When you’ve renewed your car insurance for another year, it’s easy to forget about it. But ignoring the terms and conditions set out by your insurer could mean you unwittingly invalidate your policy.
If that happens, your insurer can refuse to pay out if you make a claim, and it could stop you from finding cheap car insurance quotes in the future.
To help you avoid any unwanted surprises, here are some of the most common ways you could be invalidating your car cover without even realising.
Not declaring medical conditions
It shouldn’t come as any surprise to know that you must tell the DVLA about medical conditions that could affect your ability to drive. What you might not realise, is that you have to let your insurer know too.
Conditions you should declare include: heart trouble, history of stroke, glaucoma, diabetes, epilepsy.
Misrepresentation and non-disclosure
In order to work out your premium, your insurer needs to build up a risk profile which calculates the chances of you making a claim.
To do this, your insurer will ask you a whole series of questions about the car you have, where you live and the job you do. You’ll also be asked how old you are and whether or not you have any driving convictions or made any recent claims. Not telling your insurer about any changes can invalidate your policy.
There are no legal restrictions about what you can and can’t wear but your shoes shouldn’t impair your driving. For example, flip flops or mules that can easily slide off your feet, slippy stilettos or chunky, wide trainers can all affect how you interact with the foot pedals.
If you’re involved in an accident while wearing what could be considered inappropriate footwear, your insurer could refuse to compensate you.
Fundamentally, distractions cover anything that hinder your ability to drive or that affects your line of vision, for example:
- Leaving your pets unrestrained in the car — animals should be properly harnessed or kept in a cage.
- Having anything large hanging from the rear view mirror — these could restrict your view and can include items as innocent as air fresheners or a pair of fluffy dice.
- Eating and drinking in your car — it’s not against the law to eat or drink soft drinks, but it could lead to a lapse in concentration, especially if you spill hot tea or coffee on your lap.
Fronting is when one person says they are the main driver (when they aren’t) in order to get cheaper car insurance.
A common example of fronting is when a parent lists themselves as the main driver instead of a child who has just passed their test. It can also happen if one driver has penalty points or has made a recent claim — both of which can increase premiums.

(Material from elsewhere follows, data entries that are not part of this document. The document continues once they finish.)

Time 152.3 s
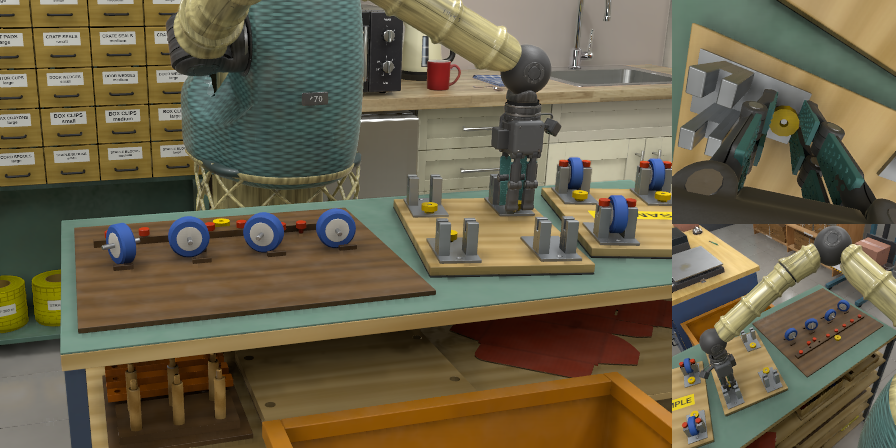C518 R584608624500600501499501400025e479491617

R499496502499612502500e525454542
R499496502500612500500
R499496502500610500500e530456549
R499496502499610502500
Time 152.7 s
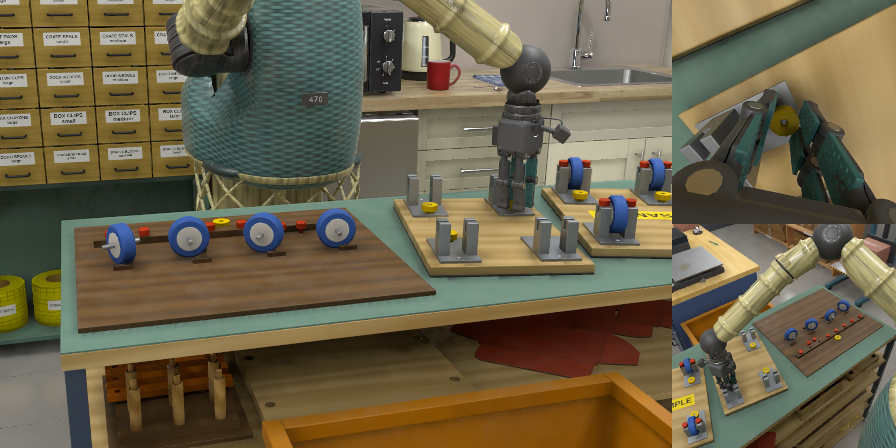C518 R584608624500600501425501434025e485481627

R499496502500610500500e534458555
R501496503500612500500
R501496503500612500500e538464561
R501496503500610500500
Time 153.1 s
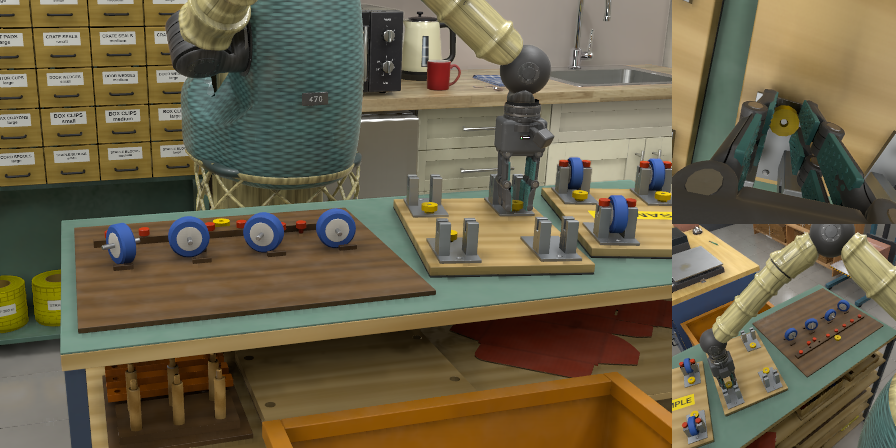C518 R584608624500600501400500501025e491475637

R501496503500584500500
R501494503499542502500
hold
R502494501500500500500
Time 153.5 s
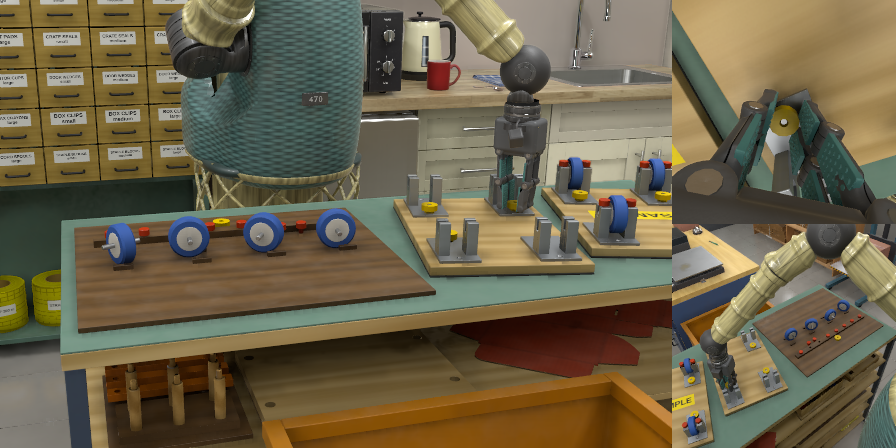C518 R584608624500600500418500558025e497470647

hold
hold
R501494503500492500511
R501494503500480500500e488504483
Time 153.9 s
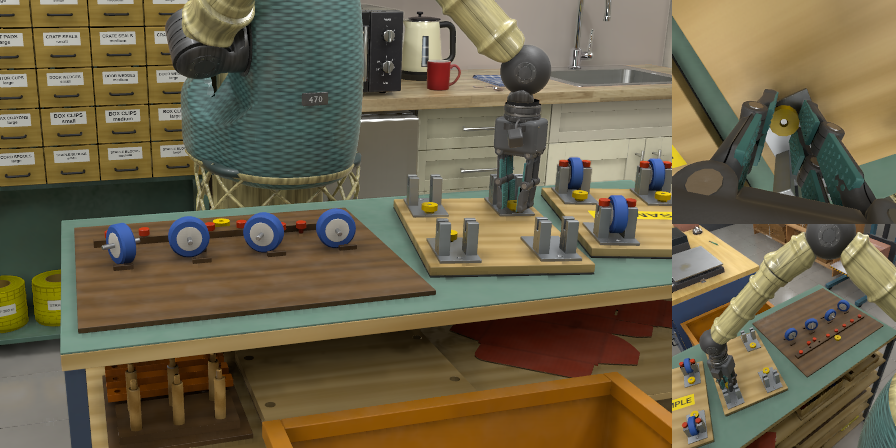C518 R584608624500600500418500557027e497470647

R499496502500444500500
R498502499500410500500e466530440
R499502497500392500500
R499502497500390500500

Fronting is considered insurance fraud. At best, your insurer will simply cancel your policy but this is also likely to impact future premiums. At worst, you could be prosecuted for fraud which could result in a criminal conviction.

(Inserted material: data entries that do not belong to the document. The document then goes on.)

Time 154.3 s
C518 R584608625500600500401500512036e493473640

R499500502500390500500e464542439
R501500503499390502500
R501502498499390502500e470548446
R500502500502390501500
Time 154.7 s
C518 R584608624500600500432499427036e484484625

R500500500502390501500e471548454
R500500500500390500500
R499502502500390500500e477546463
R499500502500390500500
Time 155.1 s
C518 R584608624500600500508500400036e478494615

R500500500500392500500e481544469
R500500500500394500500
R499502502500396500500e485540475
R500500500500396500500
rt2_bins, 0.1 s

Failing to keep important documents updated
You’ll be expected to keep your driving licence updated so it’s worth double checking its expiration date and setting a reminder so you don’t forget.
Also, make sure you’ve paid car tax (vehicle excise duty). Remember, if your car is exempt from tax (because it’s electric or a classic) you must still apply  for the exemption, you can’t just stop paying it.
If your car is more than three years old, you’ll also need to arrange its MOT annually, unless it’s a classic (more than 40 years old). The only time your classic car might need an MOT is if you’ve significantly changed it within the last 30 years — you can find more details about this at GOV.UK.
Having the wrong class of use
Class of use describes the activities you use your car for — for example, social, domestic and pleasure, commuting or business use. It’s essential to have the right class of use, if not, then your policy is unlikely to give you adequate cover.
It means that if you decide to earn extra cash as a courier, you’ll need to arrange suitable business car insurance. If not and you have an accident, your insurer can refuse to compensate you.